The song is complex and awful and so beautiful November’s stomach twists in fear that it might end. But end it will and end it does, and the singer’s tears have fallen into her ear. She puts up her hand in the dark, and it falls upon a wet face, as near to her as kissing, and then it is gone. The unseen soprano retreats; the wall slides back. Casimira takes her blindfold away; November takes hers.
“She will go to the next room, now, and the next, and the next,” Casimira sighs. “The opera is an austere and intimate thing, it cannot bear very much light. She will sing in a hundred ears before the night is done. She will sing of the war, and the miserable remnants of it, and of love in the days when Hieratica Street was an inferno.” Casimira puts her small hand on November’s sternum. “This isthe world,” she says sternly, “just the world,” she says, her eyes half-glowing in the shadows. “Terrible things happen here, to children, to the grown. We have a history the same as you do. When you are in your own home and ask where you have found yourself, what do you answer? You say to yourself: I am home, in such and such city, in such and such province, in a country, in the world.You are in Palimpsest. It is just a city. I am not a magical thing. I am not a beast or a sylph. I just live; we all just live. We eat and starve, we hoard and we fling open our stores. We fall from grace, we lose faith.” Casimira circles November’s waist with her gloved arms. “We become obsessed over things against good advice.”

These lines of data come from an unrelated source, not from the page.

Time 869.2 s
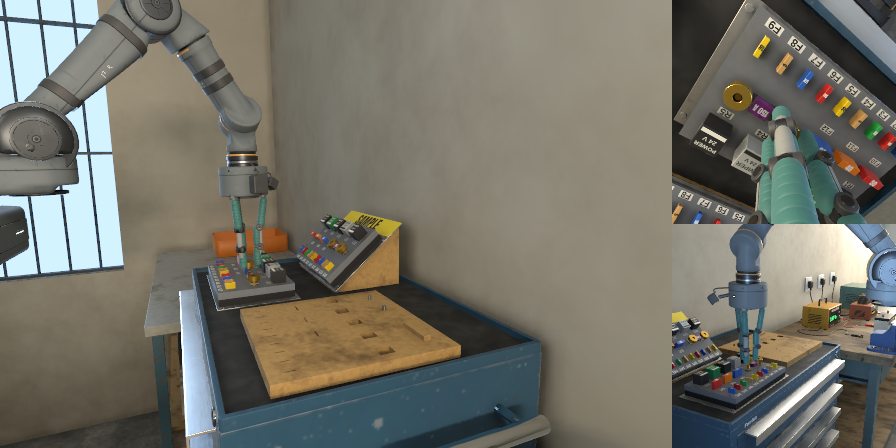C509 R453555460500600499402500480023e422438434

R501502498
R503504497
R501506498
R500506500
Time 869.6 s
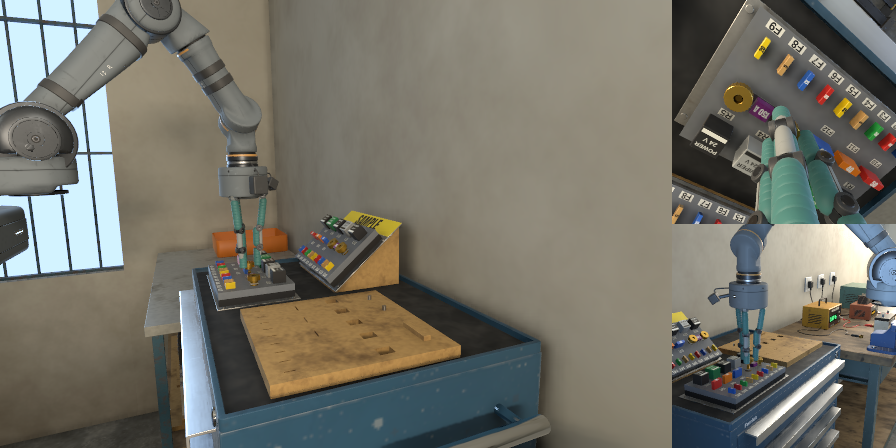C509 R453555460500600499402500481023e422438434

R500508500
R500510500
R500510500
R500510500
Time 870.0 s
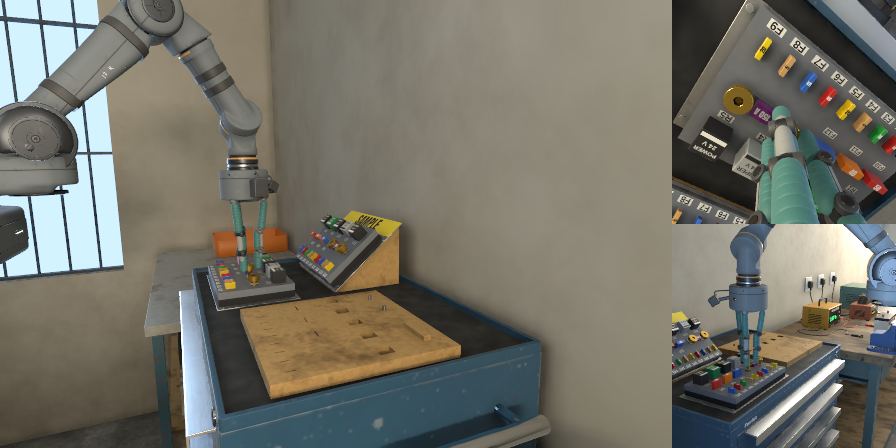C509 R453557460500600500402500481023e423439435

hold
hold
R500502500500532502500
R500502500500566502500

“If all that is true, why must I wake up? Why must I sleep with strangers to get here at all?”
“Do you not have borders in your country? And guards? And passports and papers of identification?”
“Of course.”
Casimira smiles softly. Her teeth shine. She puts her hand on November’s ruined cheek.
“Of course you do. And so do we.”
From beneath her dress Casimira draws something that sings as it leaves her side. November can see, even in the murky shadows, a long knife, so pure and silver it is nearly white.

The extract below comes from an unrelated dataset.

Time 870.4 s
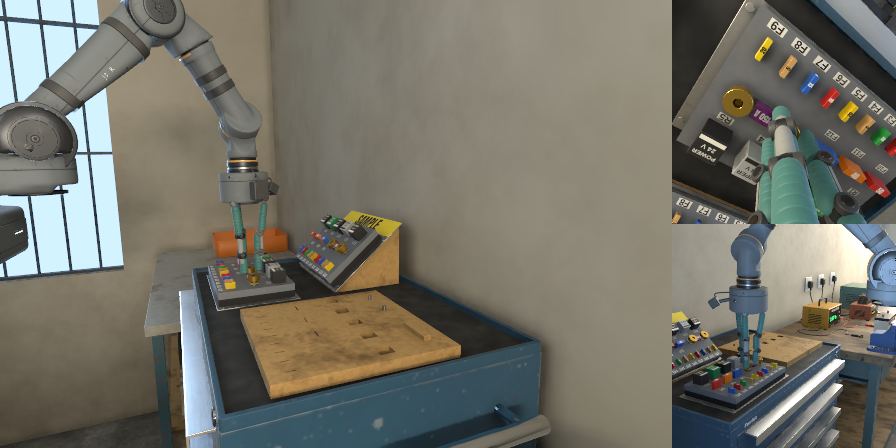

“This is the world, November. It’s a difficult thing for someone like you to remember, but I am a helpful woman if I am nothing else. I want to help you. I want you to come back. To promise me you will come back, that you will not make me wait again.”
“I’ll . . . I’ll try . . .” November’s eyes open wide in the dark, trying to see where the knife has gone. Her voice trembles.

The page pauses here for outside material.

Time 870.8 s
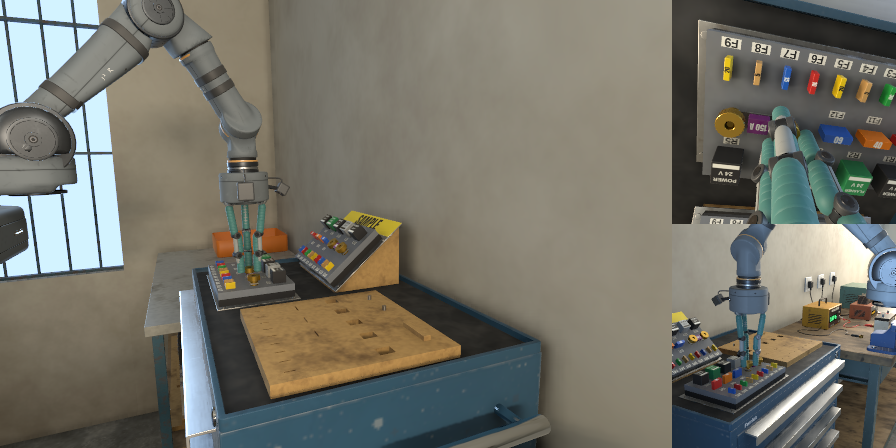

“I am going to help you see the way of things. To see more quickly than the other lost, bumbling fools who plague my rats in this place. To see as clearly as my bees see. It will go easier for you. There will be no boring existential crises. When you come to my house again, things between us will have progressed very far.”
Casimira pulls her right glove off finger by finger and lays it around her neck like a stole. She grasps November’s wrist resolutely and spreads her fingers against the smooth cold floor, pushing her first two fingers together into a blessing. November almost falls with the force of the woman dragging her hand downward. But she catches herself: it is a dream and she will be all right, she is sure of it. Almost sure. She closes her eyes and calms her body, sinking into the other woman’s grip.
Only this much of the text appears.